Step 1: Install the Excel Add-In
The simplest way to start building a Pivot Collection is to install the Excel Add-In from http://www.silverlight.net/learn/pivotviewer/download-excel-tool/ The Excel Add-In add the Ribbon control to allow you to create a New Collection. What’s a collection? A collection is maintained in an Excel spreadsheet, but is exported to Pivot as a .cxml file and related directory that contains all the related support fields and graphic element required by the Pivot interface. You use Excel to maintain the data, and then users can query the data using the Pivot Collection.
Once you’ve installed the add-in, select New Collection from the Pivot Collections tab. The Pivot template gives you two spreadsheets in your workbook:
- Collection Items. This is the main screen where you will add image files and define the principal columns for data exploration.

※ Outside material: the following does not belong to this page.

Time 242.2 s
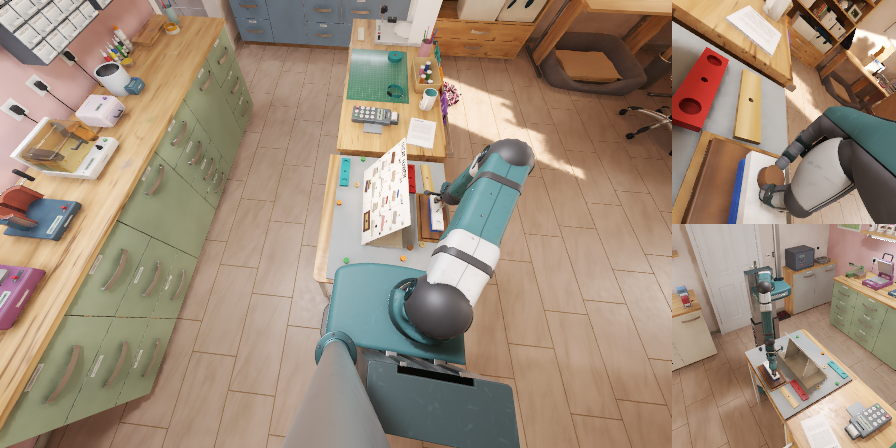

- Collection Properties The tab allows you to define collection-wide information, such as Collection Title, Icon, Brand Image, Additional Search Text, and Copyright.
Use Import Images to browse for pictures you want to add to the Collection. (You may note that some columns are hidden by default.) Once the photos are imported, you need to start adding data for the existing columns:
- Name – A title for the image
- HRef – A link to follow if the image is clicked
- Description
There is pop-up help to remind you about each of those columns on the header line. Most important, you can add additional columns to the right of the Description Column. Here’s what our sample collection looks like after I imported photos and added several additional columns for State, Time (of day) and Year:

Once the collection is defined, you can play with it by using the Quick Preview option (which actually doesn’t show the images, just the query.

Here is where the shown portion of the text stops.